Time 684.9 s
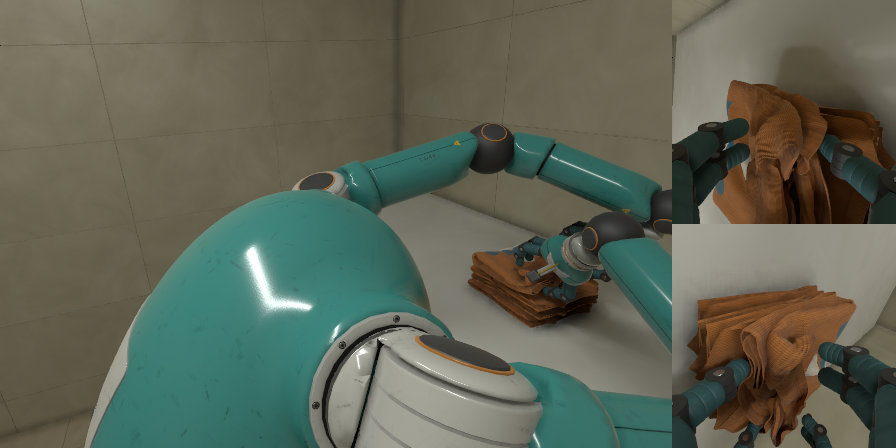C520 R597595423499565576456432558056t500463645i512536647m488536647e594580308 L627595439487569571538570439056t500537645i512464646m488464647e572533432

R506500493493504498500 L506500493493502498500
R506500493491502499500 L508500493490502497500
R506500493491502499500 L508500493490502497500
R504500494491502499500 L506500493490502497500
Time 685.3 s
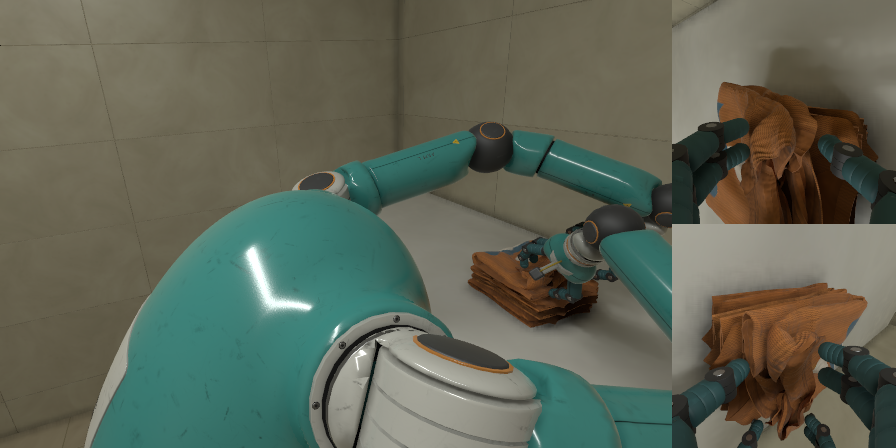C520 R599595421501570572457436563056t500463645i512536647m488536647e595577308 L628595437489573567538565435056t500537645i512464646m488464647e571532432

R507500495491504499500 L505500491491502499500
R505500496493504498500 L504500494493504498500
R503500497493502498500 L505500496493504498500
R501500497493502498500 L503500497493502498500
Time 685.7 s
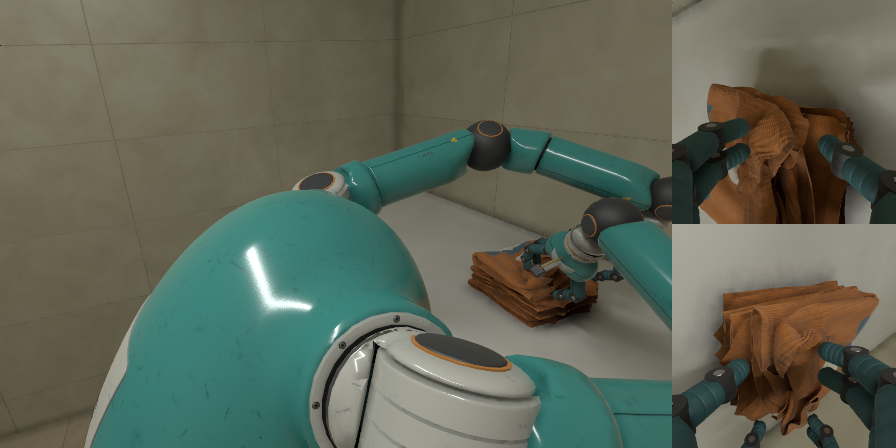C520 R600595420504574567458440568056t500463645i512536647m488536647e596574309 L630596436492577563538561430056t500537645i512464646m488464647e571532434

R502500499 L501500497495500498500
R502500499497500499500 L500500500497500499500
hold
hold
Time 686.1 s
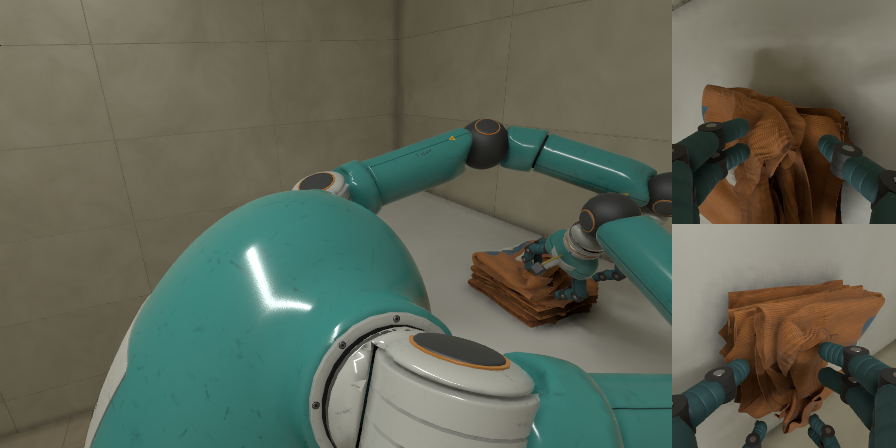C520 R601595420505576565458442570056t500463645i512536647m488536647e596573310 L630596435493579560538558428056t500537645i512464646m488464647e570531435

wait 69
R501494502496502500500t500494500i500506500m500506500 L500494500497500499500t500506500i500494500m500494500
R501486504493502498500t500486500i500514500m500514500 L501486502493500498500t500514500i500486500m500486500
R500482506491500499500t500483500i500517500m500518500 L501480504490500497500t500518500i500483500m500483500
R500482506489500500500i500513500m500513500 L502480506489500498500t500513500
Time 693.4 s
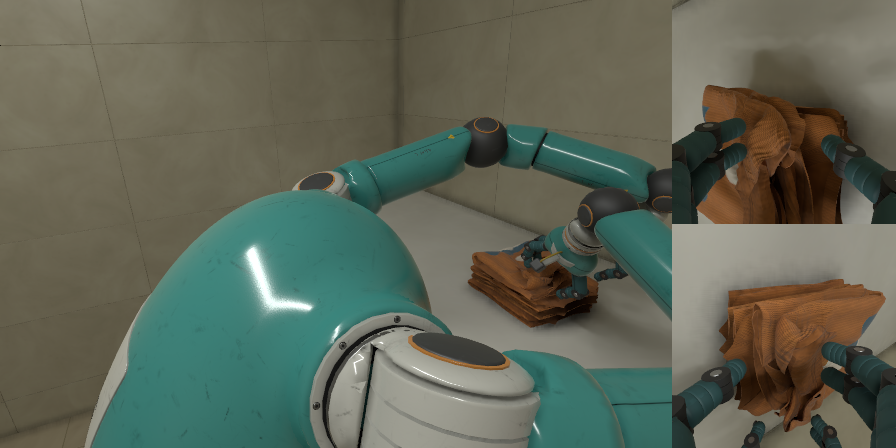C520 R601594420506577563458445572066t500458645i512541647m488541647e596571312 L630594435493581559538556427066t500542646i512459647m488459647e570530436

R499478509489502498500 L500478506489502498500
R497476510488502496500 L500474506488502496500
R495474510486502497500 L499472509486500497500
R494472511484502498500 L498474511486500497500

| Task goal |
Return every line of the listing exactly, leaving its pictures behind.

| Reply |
Time 684.9 s
C520 R597595423499565576456432558056t500463645i512536647m488536647e594580308 L627595439487569571538570439056t500537645i512464646m488464647e572533432

R506500493493504498500 L506500493493502498500
R506500493491502499500 L508500493490502497500
R506500493491502499500 L508500493490502497500
R504500494491502499500 L506500493490502497500
Time 685.3 s
C520 R599595421501570572457436563056t500463645i512536647m488536647e595577308 L628595437489573567538565435056t500537645i512464646m488464647e571532432

R507500495491504499500 L505500491491502499500
R505500496493504498500 L504500494493504498500
R503500497493502498500 L505500496493504498500
R501500497493502498500 L503500497493502498500
Time 685.7 s
C520 R600595420504574567458440568056t500463645i512536647m488536647e596574309 L630596436492577563538561430056t500537645i512464646m488464647e571532434

R502500499 L501500497495500498500
R502500499497500499500 L500500500497500499500
hold
hold
Time 686.1 s
C520 R601595420505576565458442570056t500463645i512536647m488536647e596573310 L630596435493579560538558428056t500537645i512464646m488464647e570531435

wait 69
R501494502496502500500t500494500i500506500m500506500 L500494500497500499500t500506500i500494500m500494500
R501486504493502498500t500486500i500514500m500514500 L501486502493500498500t500514500i500486500m500486500
R500482506491500499500t500483500i500517500m500518500 L501480504490500497500t500518500i500483500m500483500
R500482506489500500500i500513500m500513500 L502480506489500498500t500513500
Time 693.4 s
C520 R601594420506577563458445572066t500458645i512541647m488541647e596571312 L630594435493581559538556427066t500542646i512459647m488459647e570530436

R499478509489502498500 L500478506489502498500
R497476510488502496500 L500474506488502496500
R495474510486502497500 L499472509486500497500
R494472511484502498500 L498474511486500497500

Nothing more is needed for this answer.